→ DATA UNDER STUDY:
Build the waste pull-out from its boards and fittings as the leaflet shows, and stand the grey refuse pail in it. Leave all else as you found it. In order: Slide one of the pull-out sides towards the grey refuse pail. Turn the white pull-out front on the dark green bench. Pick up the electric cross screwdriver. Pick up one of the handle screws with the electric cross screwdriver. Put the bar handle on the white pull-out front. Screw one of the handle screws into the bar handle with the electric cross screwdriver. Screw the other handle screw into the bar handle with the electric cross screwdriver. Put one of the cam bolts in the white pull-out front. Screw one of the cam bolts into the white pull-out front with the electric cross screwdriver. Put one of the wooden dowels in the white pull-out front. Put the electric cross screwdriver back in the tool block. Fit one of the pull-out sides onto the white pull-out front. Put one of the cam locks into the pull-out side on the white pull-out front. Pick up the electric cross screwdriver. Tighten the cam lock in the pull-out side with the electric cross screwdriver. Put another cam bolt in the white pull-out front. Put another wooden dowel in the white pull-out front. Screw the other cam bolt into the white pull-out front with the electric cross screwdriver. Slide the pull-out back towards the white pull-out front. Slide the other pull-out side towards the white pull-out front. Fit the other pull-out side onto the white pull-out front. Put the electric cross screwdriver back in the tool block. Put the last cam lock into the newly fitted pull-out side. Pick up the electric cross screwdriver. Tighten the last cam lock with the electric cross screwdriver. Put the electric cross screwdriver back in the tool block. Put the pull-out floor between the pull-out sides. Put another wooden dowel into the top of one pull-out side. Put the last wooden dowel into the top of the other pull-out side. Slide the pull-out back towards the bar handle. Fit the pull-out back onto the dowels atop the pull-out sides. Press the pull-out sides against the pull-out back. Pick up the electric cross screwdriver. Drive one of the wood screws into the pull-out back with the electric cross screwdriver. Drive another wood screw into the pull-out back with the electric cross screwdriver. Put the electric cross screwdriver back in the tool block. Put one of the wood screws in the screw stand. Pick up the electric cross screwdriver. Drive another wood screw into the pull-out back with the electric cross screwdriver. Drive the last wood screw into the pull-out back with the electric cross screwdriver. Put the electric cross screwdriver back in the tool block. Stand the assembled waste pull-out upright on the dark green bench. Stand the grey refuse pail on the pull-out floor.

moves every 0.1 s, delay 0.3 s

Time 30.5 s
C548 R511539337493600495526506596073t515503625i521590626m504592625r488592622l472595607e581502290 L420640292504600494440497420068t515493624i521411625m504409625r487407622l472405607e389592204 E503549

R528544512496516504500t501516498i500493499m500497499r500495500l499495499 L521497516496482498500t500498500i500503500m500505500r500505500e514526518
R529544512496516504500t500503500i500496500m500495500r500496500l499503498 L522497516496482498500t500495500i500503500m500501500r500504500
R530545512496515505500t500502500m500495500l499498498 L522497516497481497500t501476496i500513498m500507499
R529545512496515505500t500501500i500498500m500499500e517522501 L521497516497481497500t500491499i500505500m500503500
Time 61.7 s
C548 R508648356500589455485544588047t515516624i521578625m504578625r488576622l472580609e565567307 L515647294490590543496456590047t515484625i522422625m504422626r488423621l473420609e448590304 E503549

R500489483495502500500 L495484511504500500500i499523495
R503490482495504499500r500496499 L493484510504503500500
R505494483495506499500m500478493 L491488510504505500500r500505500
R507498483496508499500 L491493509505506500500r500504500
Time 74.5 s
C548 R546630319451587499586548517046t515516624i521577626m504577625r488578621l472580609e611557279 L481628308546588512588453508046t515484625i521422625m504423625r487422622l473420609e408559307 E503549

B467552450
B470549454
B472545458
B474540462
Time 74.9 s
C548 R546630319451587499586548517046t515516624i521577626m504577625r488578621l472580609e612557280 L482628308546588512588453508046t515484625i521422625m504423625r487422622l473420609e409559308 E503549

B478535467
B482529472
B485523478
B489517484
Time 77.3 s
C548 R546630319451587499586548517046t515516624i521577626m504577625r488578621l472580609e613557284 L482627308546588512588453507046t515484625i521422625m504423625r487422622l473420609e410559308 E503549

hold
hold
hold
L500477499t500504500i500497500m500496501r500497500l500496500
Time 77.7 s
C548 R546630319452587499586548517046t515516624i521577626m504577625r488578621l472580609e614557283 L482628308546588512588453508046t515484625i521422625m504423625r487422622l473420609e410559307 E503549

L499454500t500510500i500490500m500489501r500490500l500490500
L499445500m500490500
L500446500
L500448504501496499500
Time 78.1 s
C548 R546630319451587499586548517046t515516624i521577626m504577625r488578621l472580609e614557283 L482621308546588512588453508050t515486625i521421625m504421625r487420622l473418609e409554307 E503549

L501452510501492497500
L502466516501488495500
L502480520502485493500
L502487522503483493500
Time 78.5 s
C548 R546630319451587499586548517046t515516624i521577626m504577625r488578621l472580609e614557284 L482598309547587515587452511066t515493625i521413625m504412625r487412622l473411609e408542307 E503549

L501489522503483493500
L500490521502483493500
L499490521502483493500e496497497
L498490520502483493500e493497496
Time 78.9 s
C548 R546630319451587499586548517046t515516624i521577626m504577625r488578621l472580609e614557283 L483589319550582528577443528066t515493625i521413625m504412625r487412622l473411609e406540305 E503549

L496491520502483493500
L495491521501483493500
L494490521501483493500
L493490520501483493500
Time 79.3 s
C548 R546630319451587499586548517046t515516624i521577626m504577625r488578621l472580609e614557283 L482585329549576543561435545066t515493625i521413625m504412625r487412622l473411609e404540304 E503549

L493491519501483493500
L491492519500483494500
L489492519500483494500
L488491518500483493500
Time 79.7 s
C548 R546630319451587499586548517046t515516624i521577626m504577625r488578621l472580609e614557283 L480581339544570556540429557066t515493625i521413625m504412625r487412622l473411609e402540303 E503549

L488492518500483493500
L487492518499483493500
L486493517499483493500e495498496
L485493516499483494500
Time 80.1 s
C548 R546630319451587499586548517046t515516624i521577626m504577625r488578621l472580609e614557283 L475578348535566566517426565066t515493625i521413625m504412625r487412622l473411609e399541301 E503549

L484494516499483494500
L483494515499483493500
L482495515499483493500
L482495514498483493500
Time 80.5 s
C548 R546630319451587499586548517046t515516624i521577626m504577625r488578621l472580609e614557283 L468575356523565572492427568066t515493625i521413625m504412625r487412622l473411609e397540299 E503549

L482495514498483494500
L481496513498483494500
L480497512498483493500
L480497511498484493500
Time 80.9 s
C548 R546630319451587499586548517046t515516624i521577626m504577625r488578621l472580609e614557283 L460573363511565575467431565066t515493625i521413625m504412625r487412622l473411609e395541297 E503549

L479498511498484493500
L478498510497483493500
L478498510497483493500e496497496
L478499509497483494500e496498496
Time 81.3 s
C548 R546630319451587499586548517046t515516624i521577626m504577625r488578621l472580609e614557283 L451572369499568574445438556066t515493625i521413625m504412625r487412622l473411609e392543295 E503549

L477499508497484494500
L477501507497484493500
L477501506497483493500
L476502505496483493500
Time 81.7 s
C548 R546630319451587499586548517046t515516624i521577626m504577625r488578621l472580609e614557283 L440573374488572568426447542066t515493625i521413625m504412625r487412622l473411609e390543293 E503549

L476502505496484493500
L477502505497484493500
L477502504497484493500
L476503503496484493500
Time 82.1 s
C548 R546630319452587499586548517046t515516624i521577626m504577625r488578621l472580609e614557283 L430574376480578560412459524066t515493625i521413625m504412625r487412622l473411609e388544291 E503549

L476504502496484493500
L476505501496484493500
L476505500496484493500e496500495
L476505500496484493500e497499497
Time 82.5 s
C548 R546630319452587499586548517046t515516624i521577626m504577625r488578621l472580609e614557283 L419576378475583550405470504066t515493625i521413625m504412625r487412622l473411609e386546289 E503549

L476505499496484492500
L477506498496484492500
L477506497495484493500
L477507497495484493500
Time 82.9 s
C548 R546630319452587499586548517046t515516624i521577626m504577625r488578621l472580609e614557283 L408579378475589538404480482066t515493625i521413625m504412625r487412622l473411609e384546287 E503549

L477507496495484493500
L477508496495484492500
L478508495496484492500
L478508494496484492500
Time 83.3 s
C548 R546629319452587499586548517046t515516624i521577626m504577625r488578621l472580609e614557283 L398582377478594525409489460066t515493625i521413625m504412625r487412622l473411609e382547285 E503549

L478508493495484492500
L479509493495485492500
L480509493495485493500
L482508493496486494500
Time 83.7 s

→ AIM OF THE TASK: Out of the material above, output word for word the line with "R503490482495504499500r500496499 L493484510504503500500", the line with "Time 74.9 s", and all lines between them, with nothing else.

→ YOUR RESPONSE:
R503490482495504499500r500496499 L493484510504503500500
R505494483495506499500m500478493 L491488510504505500500r500505500
R507498483496508499500 L491493509505506500500r500504500
Time 74.5 s
C548 R546630319451587499586548517046t515516624i521577626m504577625r488578621l472580609e611557279 L481628308546588512588453508046t515484625i521422625m504423625r487422622l473420609e408559307 E503549

B467552450
B470549454
B472545458
B474540462
Time 74.9 s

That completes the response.